また、特許文献1には、駆動用バッテリの満充電付近においてモータリングを行った際に、モータリングによって十分に電力を消費できない場合に、モータリングとともにエンジンの電動ウォータポンプを作動させることで電力消費量を増加させ、回生制動を可能にしている。
【先行技術文献】
【特許文献】
【0004】
【発明の概要】
【発明が解決しようとする課題】
【0005】
しかしながら、電動ウォータポンプを作動させると騒音発生の要因になるので、必要以上に電動ポンプを作動させることは好ましくない。また、過剰に電動ポンプを作動させることで内燃機関が過冷却となる虞もある。

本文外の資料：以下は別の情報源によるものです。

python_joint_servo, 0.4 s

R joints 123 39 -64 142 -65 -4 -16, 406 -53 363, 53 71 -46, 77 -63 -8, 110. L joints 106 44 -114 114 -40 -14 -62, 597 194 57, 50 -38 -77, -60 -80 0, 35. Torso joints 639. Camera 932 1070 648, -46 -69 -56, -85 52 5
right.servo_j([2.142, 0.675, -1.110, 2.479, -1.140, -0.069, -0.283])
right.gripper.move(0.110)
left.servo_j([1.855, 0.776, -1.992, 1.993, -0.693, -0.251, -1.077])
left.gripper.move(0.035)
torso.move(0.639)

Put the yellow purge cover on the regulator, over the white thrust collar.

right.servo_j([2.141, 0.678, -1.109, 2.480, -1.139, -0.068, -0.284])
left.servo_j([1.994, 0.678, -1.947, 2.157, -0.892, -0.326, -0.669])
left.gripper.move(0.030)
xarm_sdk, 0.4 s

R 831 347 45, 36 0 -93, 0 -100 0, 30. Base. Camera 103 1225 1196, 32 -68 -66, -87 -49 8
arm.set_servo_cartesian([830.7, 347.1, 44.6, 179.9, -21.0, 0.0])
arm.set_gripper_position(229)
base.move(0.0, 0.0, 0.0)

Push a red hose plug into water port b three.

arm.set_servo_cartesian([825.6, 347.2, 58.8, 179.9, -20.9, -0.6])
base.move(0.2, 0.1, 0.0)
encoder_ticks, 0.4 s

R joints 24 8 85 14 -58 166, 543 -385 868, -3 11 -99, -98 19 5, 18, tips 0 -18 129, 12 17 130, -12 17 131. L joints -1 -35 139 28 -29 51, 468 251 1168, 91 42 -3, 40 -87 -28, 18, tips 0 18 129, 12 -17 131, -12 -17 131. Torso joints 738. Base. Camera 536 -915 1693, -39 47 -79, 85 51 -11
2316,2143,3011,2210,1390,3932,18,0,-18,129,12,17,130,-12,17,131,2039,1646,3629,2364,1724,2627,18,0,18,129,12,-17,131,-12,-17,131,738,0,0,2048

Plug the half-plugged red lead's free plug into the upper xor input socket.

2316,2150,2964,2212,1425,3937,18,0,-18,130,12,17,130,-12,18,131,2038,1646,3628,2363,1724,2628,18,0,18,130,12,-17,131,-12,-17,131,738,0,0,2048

本発明は、上述した課題を解決すべくなされたものであり、その目的とするところは、蓄電池の満充電付近においてモータリングを行った際に、回生制動力を確保するとともに、騒音を抑えるように電動ポンプを適切に作動させるハイブリッド車両を提供することにある。
【課題を解決するための手段】
【0006】
上記の目的を達成するべく、本発明のハイブリッド車両は、車両に搭載される内燃機関と、前記内燃機関を駆動可能な第1電気モータと、前記車両を走行させるとともに減速走行時に回生発電可能な第2電気モータと、前記第2電気モータに電力を供給する蓄電池と、前記内燃機関に冷媒を循環させる電動ポンプと前記第1電気モータと前記第2電気モータとを制御する制御部と、を有するハイブリッド車両であって、前記冷媒の温度を取得する冷媒温度検出部を備え、前記制御部は、前記第2電気モータで回生発電し前記蓄電池を充電することで前記車両を減速させる回生制動モードと、前記回生制動モード時に前記蓄電池の充電量が所定値以上の場合に、前記第1電気モータの駆動により前記内燃機関を強制駆動させるモータリングを実行して前記第2電気モータで回生発電した電力を消費するモータリングモードと、を切り替え可能であり、前記モータリングモード時に、前記電動ポンプを駆動させ、前記冷媒の温度に基づいて前記電動ポンプの出力を制御することを特徴とする。
【0007】
これにより、モータリングモード時に電動ポンプを駆動させて電力を消費させることで、蓄電池の充電量が所定値以上であっても第2電気モータによる回生発電可能な電力を増加させ、回生制動力を確保することができる。更に、電動ポンプは、冷媒の温度に基づいて出力が制御されるので、電動ポンプの過剰な作動による騒音を抑えるとともに内燃機関の過冷却を抑制することができる。
【0008】
好ましくは、前記内燃機関の油温を取得する油温検出部を有し、前記制御部は、前記電動ポンプの出力は、前記油温と前記冷媒の温度差に応じて制御するとよい。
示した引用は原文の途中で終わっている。